Maryhill State Park is named after the daughter of local eccentric Sam Hill. Sam was a bit strange; he built a full-scale replica of Stonehenge out there.
His intent was for it to serve as a World War I memorial. He thought that since the first Stonehenge was likely used for sacrifice that it somehow made sense, because WWI demonstrated that people were still being sacrificed to the gods of war.
I don't know how far up off the river the Stonehenge is, but there *is* a WA state campground there. It's immediately north from Biggs on the WA side of the river.
You've nicely documented the fact that breath and wind are invoked with the sacred around the globe--but to me the interesting questions are, Why is this so? What is it about breath and wind that gives rise to our (not always crystal clear and coherent, IMO) ideas about the spiritual and the sacred?

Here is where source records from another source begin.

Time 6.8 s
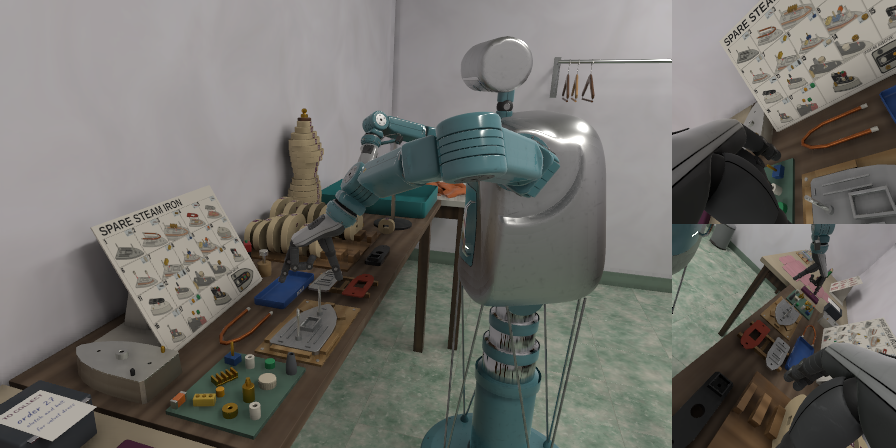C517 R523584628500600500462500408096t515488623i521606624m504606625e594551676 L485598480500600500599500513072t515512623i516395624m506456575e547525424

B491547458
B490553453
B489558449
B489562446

I have my own speculations on this, having to do with the dominance of vision as our primary mode of perception, the invisibility of air, together with the undeniable effects of the wind and the obvious relationship between breath and life in land animals. Hence, spirits are invisible and yet affect the physical world in ways the mechanics of which are mysterious, even magical. Yet now we know that air (wind, breath) is just as physical as everything else around us, and even understand the physics of wind, and biology and chemistry of breath, fairly well. So, more questions: Does this mean that we abandon our ideas of the sacred that come from wind and breath? Or do we build on them, perhaps metaphorically, to push past the physical explanations of wind and breath to gain new insights into just what might "sacred" or "spiritual" mean? Can we add together the religious uses and understanding of wind and breath and the scientific explanations of them, reach beyond, and gain new spiritual wisdom? I'd like to think we can, and are even beginning to grope in that direction, but it's still pretty murky to me.
Farting is definitely not diametrically opposed to religion. In fact, St. Thomas was famously fond of bodily humor.